One increasingly important issue is the demand for vehicle types that have currently low or zero market shares, but that are expected to have an important potential in the long run, such as electric and automated vehicles. The most promising approach to deal with this issue consists in combining observations of ‘real’ markets with outcomes of ‘hypothetical’ markets. Alternatively, one can use “synthetic utility functions”, whose parameters are based on “first principles” or extensive literature surveys rather than on individual studies that use limited samples in a specific context. Taking into account data availability in Belgium, the “synthetic utility” approach holds the most promise for rapid integration in the existing version of PLANET.
Of all the approaches to vehicle stock modelling in long term projections, the one with the most solid foundations in economic theory consists in taking the annual sales of vehicles as “residual” variable:
- The existing stock of vehicles is retired according to a scrappage function.
- The total vehicle stock is estimated as the stock that is needed to meet travel demand (expressed in passenger kilometres), taking into account load factors and the average vehicle kilometres for existing vehicles.
- The annual vehicles sales are calculated as the desired car stock minus the actual car stock inherited from previous vintages.
- Total sales are split in classes (e.g. according to fuel or vehicle size) using a discrete choice function.

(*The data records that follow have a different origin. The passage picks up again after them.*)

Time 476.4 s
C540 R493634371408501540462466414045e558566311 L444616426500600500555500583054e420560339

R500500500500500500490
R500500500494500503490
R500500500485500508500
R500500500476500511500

In order to represent the impact of shared mobility, it is important that parameters such as the load factors and the annual mileage of cars can be modified according to the scenario that is under consideration. The PLANET model can be readily modified to deal with this requirement.

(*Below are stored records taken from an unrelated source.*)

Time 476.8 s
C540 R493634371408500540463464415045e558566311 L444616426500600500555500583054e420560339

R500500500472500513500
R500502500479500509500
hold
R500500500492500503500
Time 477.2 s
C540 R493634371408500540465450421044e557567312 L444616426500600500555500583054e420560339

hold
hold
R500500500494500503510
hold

Our key conclusion is that the modelling approach taken should depend on the time perspective of the model and on the availability of data. In the short run (up to 5 years in the future), consumer preferences and vehicle technologies can be assumed to remain stable, and the evaluation of policies is best based on econometric models. In the long run (more than 15 years in the future), preferences and technologies are fundamentally uncertain, and a scenario approach is appropriate: models should explore possible futures, and outline the implications of the most extreme scenarios that still seem plausible. For medium term projections (5 to 15 years in the future), we propose to start with existing econometric models, but enriched with models of social learning by households and of learning-by-doing by firms. Repeated simulations with random changes in the values of the key parameters will help us understand the robustness of our projections.